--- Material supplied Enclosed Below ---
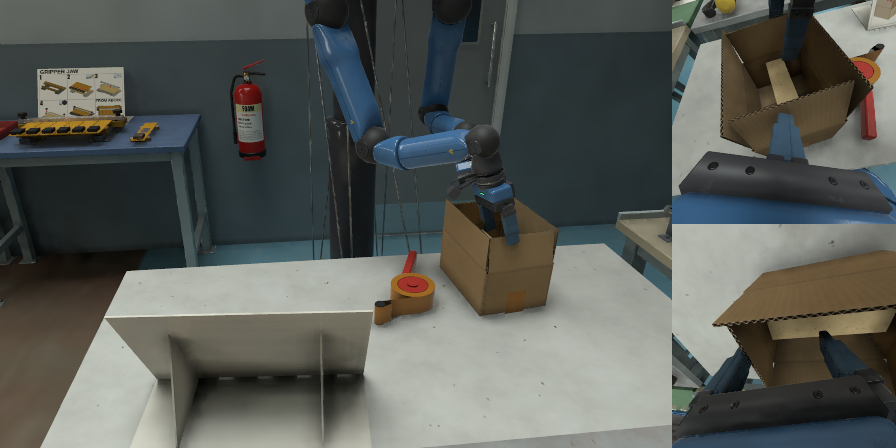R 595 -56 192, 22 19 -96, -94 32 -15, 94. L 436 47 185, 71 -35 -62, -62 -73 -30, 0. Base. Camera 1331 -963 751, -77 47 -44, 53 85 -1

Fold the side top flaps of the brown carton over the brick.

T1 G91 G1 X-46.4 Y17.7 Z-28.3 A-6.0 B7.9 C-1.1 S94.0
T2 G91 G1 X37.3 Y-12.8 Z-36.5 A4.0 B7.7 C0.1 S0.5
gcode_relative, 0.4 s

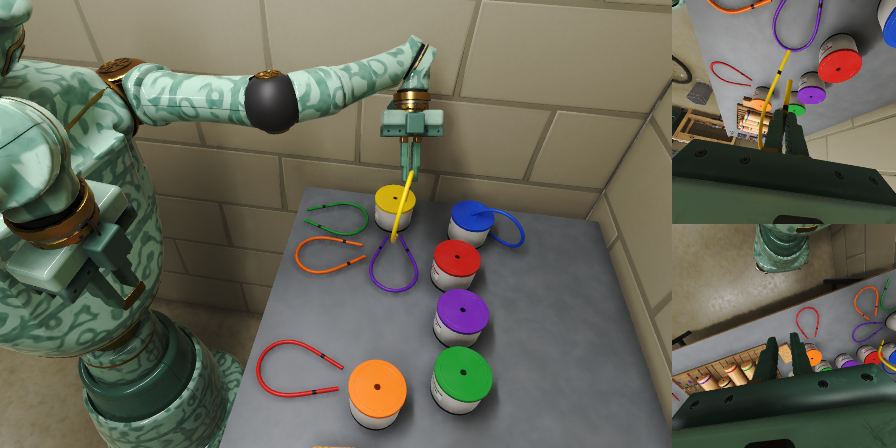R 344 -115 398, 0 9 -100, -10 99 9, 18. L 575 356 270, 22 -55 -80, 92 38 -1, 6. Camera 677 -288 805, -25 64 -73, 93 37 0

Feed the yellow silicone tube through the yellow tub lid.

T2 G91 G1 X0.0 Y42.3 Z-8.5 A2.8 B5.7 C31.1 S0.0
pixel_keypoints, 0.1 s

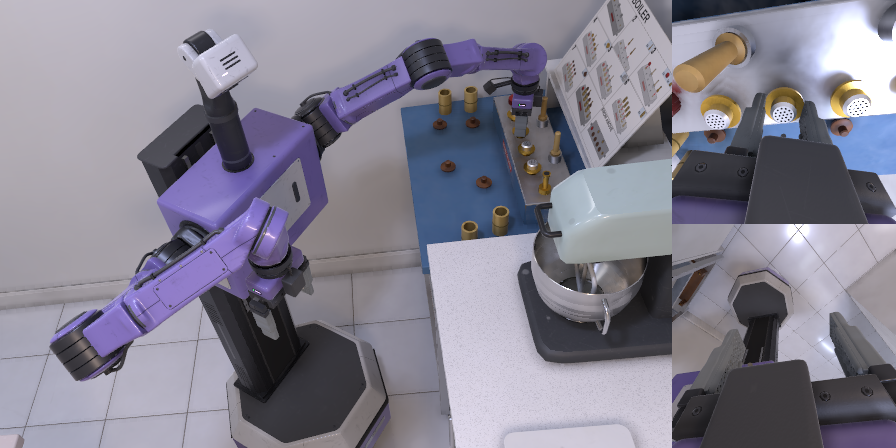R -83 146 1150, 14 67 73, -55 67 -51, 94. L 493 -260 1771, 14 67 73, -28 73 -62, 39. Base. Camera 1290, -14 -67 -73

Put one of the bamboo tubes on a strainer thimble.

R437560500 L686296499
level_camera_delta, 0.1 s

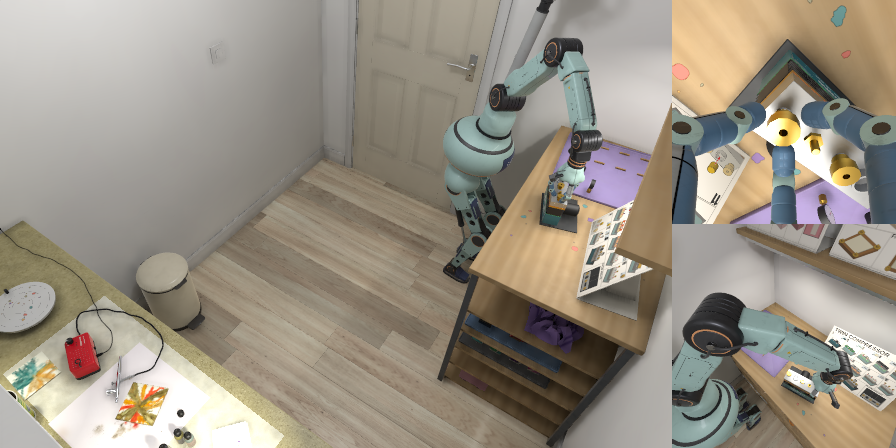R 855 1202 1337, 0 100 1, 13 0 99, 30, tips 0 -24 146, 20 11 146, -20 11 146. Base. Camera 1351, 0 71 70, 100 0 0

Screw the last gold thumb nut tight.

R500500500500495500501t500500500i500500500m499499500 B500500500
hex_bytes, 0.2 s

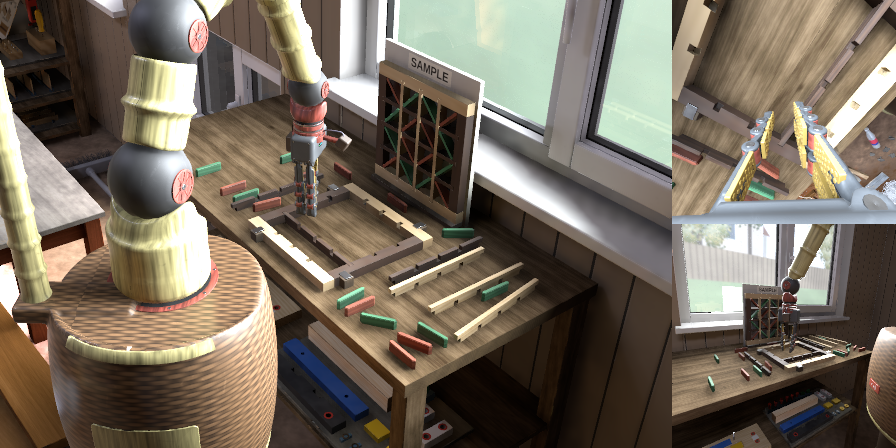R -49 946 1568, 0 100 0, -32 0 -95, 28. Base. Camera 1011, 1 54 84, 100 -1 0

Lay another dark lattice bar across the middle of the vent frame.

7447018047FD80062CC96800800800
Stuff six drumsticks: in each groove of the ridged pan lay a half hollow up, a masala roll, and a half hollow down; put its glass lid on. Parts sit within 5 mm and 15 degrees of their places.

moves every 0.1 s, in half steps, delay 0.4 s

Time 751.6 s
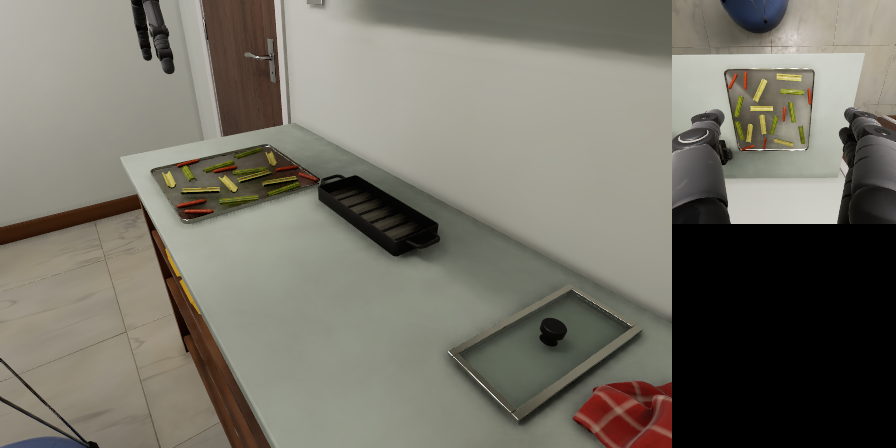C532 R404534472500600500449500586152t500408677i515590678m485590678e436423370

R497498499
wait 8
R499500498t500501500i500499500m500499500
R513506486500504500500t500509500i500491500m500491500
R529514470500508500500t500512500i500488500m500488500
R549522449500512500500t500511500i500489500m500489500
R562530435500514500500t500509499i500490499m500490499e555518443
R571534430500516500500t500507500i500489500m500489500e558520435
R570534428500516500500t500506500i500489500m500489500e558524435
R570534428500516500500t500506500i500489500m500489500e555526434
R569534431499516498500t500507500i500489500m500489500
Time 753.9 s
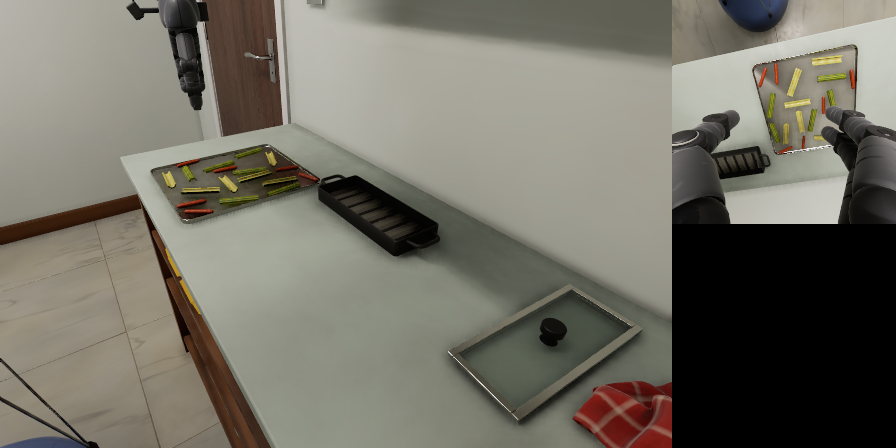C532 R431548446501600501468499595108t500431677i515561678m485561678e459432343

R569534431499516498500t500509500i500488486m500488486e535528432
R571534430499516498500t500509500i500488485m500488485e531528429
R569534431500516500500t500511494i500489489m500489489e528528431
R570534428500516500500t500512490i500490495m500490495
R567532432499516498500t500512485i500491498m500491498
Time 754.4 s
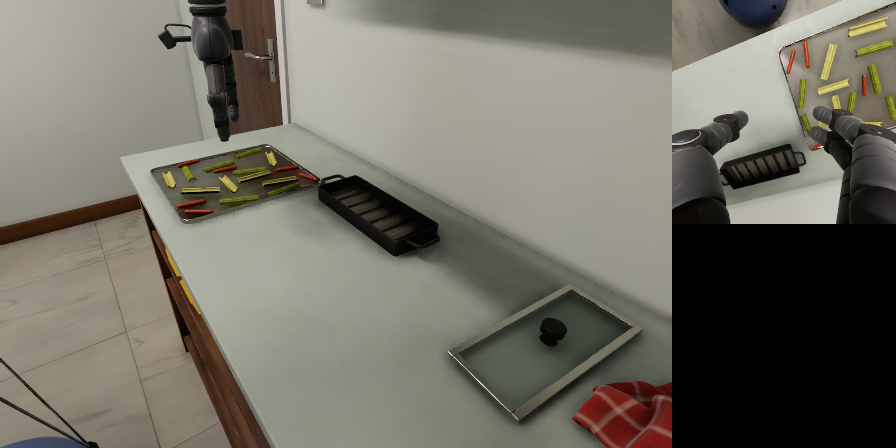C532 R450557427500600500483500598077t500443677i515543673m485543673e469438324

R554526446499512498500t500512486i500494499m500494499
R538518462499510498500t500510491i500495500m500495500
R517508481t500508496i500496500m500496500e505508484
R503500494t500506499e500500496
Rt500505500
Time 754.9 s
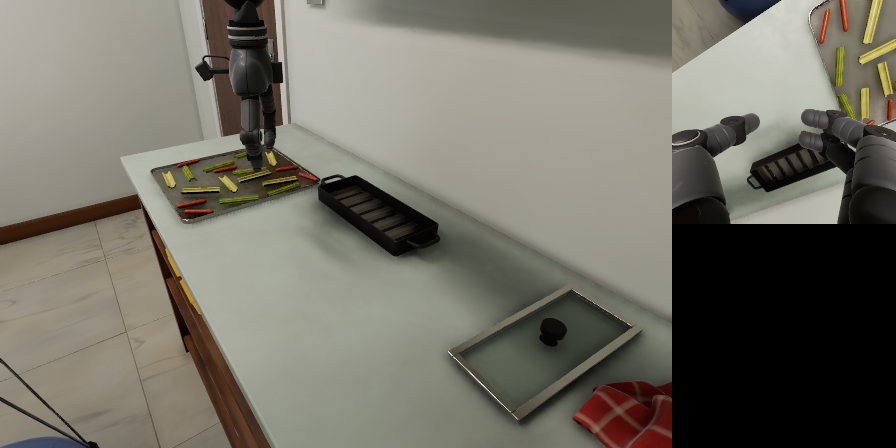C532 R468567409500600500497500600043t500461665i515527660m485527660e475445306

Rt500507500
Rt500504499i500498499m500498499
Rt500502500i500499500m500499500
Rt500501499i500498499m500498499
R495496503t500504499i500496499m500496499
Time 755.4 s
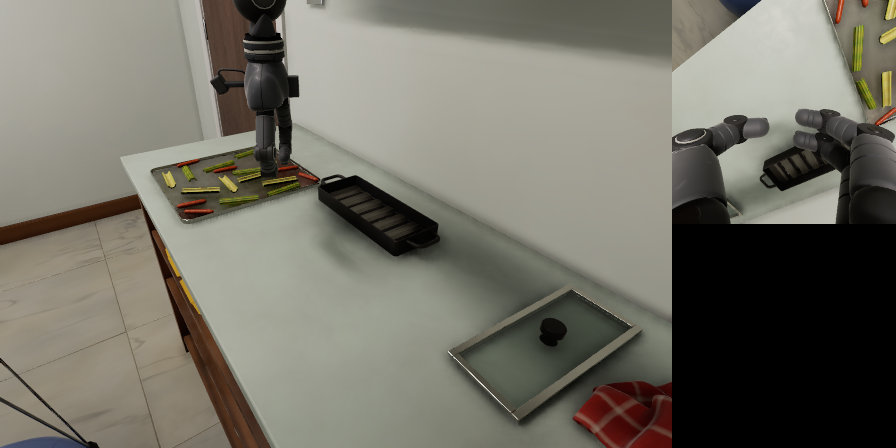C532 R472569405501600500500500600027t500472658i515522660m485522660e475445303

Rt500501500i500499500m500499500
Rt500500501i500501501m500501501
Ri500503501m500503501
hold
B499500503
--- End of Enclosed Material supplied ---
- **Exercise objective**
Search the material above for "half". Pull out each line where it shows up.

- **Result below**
Stuff six drumsticks: in each groove of the ridged pan lay a half hollow up, a masala roll, and a half hollow down; put its glass lid on. Parts sit within 5 mm and 15 degrees of their places.
moves every 0.1 s, in half steps, delay 0.4 s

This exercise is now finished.